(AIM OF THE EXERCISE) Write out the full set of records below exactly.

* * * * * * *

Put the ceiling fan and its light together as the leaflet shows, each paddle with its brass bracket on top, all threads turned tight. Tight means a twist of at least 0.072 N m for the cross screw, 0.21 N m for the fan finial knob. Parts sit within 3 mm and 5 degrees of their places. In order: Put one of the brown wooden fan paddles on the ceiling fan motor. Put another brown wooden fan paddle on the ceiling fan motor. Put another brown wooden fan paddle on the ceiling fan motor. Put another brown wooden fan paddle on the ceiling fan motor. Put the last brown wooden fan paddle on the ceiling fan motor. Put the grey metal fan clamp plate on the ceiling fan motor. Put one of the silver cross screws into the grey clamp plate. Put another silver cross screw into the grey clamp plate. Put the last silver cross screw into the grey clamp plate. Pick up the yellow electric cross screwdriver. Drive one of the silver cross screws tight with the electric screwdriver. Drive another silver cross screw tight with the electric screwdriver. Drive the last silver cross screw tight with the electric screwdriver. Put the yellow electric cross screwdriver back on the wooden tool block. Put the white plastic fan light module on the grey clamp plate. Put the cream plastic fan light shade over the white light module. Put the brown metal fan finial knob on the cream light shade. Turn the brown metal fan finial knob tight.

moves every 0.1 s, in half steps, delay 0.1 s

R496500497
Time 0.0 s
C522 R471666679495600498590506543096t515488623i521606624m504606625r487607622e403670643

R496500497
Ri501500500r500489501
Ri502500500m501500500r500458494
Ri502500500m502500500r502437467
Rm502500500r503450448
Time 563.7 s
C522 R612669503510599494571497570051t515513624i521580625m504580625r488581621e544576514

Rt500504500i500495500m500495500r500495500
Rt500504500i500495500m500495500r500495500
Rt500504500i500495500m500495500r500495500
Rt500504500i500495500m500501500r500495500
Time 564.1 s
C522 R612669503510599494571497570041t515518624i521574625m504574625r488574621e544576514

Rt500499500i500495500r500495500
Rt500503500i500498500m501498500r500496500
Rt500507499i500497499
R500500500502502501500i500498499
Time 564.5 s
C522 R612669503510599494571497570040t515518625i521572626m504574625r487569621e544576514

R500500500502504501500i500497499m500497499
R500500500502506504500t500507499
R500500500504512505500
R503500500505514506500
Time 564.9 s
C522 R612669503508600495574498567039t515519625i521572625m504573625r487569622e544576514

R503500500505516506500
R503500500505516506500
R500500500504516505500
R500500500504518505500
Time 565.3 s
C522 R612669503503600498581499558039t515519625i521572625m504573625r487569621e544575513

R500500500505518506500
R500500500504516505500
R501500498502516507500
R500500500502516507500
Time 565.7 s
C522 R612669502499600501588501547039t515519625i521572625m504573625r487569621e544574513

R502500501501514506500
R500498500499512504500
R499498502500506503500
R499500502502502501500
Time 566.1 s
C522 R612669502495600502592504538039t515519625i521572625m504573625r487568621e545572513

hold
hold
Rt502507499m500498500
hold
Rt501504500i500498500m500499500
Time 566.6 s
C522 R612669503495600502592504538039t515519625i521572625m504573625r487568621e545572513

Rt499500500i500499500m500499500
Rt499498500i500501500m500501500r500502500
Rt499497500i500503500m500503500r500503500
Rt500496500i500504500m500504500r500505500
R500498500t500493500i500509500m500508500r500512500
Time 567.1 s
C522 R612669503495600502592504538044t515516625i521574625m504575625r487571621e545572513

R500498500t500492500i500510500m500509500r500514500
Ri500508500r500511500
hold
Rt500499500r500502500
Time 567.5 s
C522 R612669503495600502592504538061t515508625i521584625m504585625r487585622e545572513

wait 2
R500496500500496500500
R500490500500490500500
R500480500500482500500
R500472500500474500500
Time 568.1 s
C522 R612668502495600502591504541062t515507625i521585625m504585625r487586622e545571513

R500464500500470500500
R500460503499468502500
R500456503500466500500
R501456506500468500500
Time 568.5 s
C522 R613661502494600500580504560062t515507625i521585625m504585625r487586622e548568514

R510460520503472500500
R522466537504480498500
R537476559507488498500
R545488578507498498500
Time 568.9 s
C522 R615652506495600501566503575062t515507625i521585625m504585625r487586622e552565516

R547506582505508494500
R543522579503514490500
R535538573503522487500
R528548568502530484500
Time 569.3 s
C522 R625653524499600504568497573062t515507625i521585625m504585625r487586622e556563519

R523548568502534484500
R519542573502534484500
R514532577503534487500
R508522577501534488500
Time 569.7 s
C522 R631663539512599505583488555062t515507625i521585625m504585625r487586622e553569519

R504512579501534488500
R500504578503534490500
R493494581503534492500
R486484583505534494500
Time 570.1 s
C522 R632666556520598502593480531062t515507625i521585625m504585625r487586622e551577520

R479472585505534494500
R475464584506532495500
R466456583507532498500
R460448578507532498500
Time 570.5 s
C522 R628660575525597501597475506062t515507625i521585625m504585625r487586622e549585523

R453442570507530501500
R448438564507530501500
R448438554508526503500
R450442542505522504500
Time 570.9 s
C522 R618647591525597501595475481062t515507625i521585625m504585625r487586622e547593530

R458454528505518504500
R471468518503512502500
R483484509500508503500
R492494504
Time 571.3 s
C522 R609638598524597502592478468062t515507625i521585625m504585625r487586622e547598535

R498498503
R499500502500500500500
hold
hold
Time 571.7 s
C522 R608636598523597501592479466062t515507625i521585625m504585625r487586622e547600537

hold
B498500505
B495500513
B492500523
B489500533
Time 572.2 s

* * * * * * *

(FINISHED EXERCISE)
Put the ceiling fan and its light together as the leaflet shows, each paddle with its brass bracket on top, all threads turned tight. Tight means a twist of at least 0.072 N m for the cross screw, 0.21 N m for the fan finial knob. Parts sit within 3 mm and 5 degrees of their places. In order: Put one of the brown wooden fan paddles on the ceiling fan motor. Put another brown wooden fan paddle on the ceiling fan motor. Put another brown wooden fan paddle on the ceiling fan motor. Put another brown wooden fan paddle on the ceiling fan motor. Put the last brown wooden fan paddle on the ceiling fan motor. Put the grey metal fan clamp plate on the ceiling fan motor. Put one of the silver cross screws into the grey clamp plate. Put another silver cross screw into the grey clamp plate. Put the last silver cross screw into the grey clamp plate. Pick up the yellow electric cross screwdriver. Drive one of the silver cross screws tight with the electric screwdriver. Drive another silver cross screw tight with the electric screwdriver. Drive the last silver cross screw tight with the electric screwdriver. Put the yellow electric cross screwdriver back on the wooden tool block. Put the white plastic fan light module on the grey clamp plate. Put the cream plastic fan light shade over the white light module. Put the brown metal fan finial knob on the cream light shade. Turn the brown metal fan finial knob tight.

moves every 0.1 s, in half steps, delay 0.1 s

R496500497
Time 0.0 s
C522 R471666679495600498590506543096t515488623i521606624m504606625r487607622e403670643

R496500497
Ri501500500r500489501
Ri502500500m501500500r500458494
Ri502500500m502500500r502437467
Rm502500500r503450448
Time 563.7 s
C522 R612669503510599494571497570051t515513624i521580625m504580625r488581621e544576514

Rt500504500i500495500m500495500r500495500
Rt500504500i500495500m500495500r500495500
Rt500504500i500495500m500495500r500495500
Rt500504500i500495500m500501500r500495500
Time 564.1 s
C522 R612669503510599494571497570041t515518624i521574625m504574625r488574621e544576514

Rt500499500i500495500r500495500
Rt500503500i500498500m501498500r500496500
Rt500507499i500497499
R500500500502502501500i500498499
Time 564.5 s
C522 R612669503510599494571497570040t515518625i521572626m504574625r487569621e544576514

R500500500502504501500i500497499m500497499
R500500500502506504500t500507499
R500500500504512505500
R503500500505514506500
Time 564.9 s
C522 R612669503508600495574498567039t515519625i521572625m504573625r487569622e544576514

R503500500505516506500
R503500500505516506500
R500500500504516505500
R500500500504518505500
Time 565.3 s
C522 R612669503503600498581499558039t515519625i521572625m504573625r487569621e544575513

R500500500505518506500
R500500500504516505500
R501500498502516507500
R500500500502516507500
Time 565.7 s
C522 R612669502499600501588501547039t515519625i521572625m504573625r487569621e544574513

R502500501501514506500
R500498500499512504500
R499498502500506503500
R499500502502502501500
Time 566.1 s
C522 R612669502495600502592504538039t515519625i521572625m504573625r487568621e545572513

hold
hold
Rt502507499m500498500
hold
Rt501504500i500498500m500499500
Time 566.6 s
C522 R612669503495600502592504538039t515519625i521572625m504573625r487568621e545572513

Rt499500500i500499500m500499500
Rt499498500i500501500m500501500r500502500
Rt499497500i500503500m500503500r500503500
Rt500496500i500504500m500504500r500505500
R500498500t500493500i500509500m500508500r500512500
Time 567.1 s
C522 R612669503495600502592504538044t515516625i521574625m504575625r487571621e545572513

R500498500t500492500i500510500m500509500r500514500
Ri500508500r500511500
hold
Rt500499500r500502500
Time 567.5 s
C522 R612669503495600502592504538061t515508625i521584625m504585625r487585622e545572513

wait 2
R500496500500496500500
R500490500500490500500
R500480500500482500500
R500472500500474500500
Time 568.1 s
C522 R612668502495600502591504541062t515507625i521585625m504585625r487586622e545571513

R500464500500470500500
R500460503499468502500
R500456503500466500500
R501456506500468500500
Time 568.5 s
C522 R613661502494600500580504560062t515507625i521585625m504585625r487586622e548568514

R510460520503472500500
R522466537504480498500
R537476559507488498500
R545488578507498498500
Time 568.9 s
C522 R615652506495600501566503575062t515507625i521585625m504585625r487586622e552565516

R547506582505508494500
R543522579503514490500
R535538573503522487500
R528548568502530484500
Time 569.3 s
C522 R625653524499600504568497573062t515507625i521585625m504585625r487586622e556563519

R523548568502534484500
R519542573502534484500
R514532577503534487500
R508522577501534488500
Time 569.7 s
C522 R631663539512599505583488555062t515507625i521585625m504585625r487586622e553569519

R504512579501534488500
R500504578503534490500
R493494581503534492500
R486484583505534494500
Time 570.1 s
C522 R632666556520598502593480531062t515507625i521585625m504585625r487586622e551577520

R479472585505534494500
R475464584506532495500
R466456583507532498500
R460448578507532498500
Time 570.5 s
C522 R628660575525597501597475506062t515507625i521585625m504585625r487586622e549585523

R453442570507530501500
R448438564507530501500
R448438554508526503500
R450442542505522504500
Time 570.9 s
C522 R618647591525597501595475481062t515507625i521585625m504585625r487586622e547593530

R458454528505518504500
R471468518503512502500
R483484509500508503500
R492494504
Time 571.3 s
C522 R609638598524597502592478468062t515507625i521585625m504585625r487586622e547598535

R498498503
R499500502500500500500
hold
hold
Time 571.7 s
C522 R608636598523597501592479466062t515507625i521585625m504585625r487586622e547600537

hold
B498500505
B495500513
B492500523
B489500533
Time 572.2 s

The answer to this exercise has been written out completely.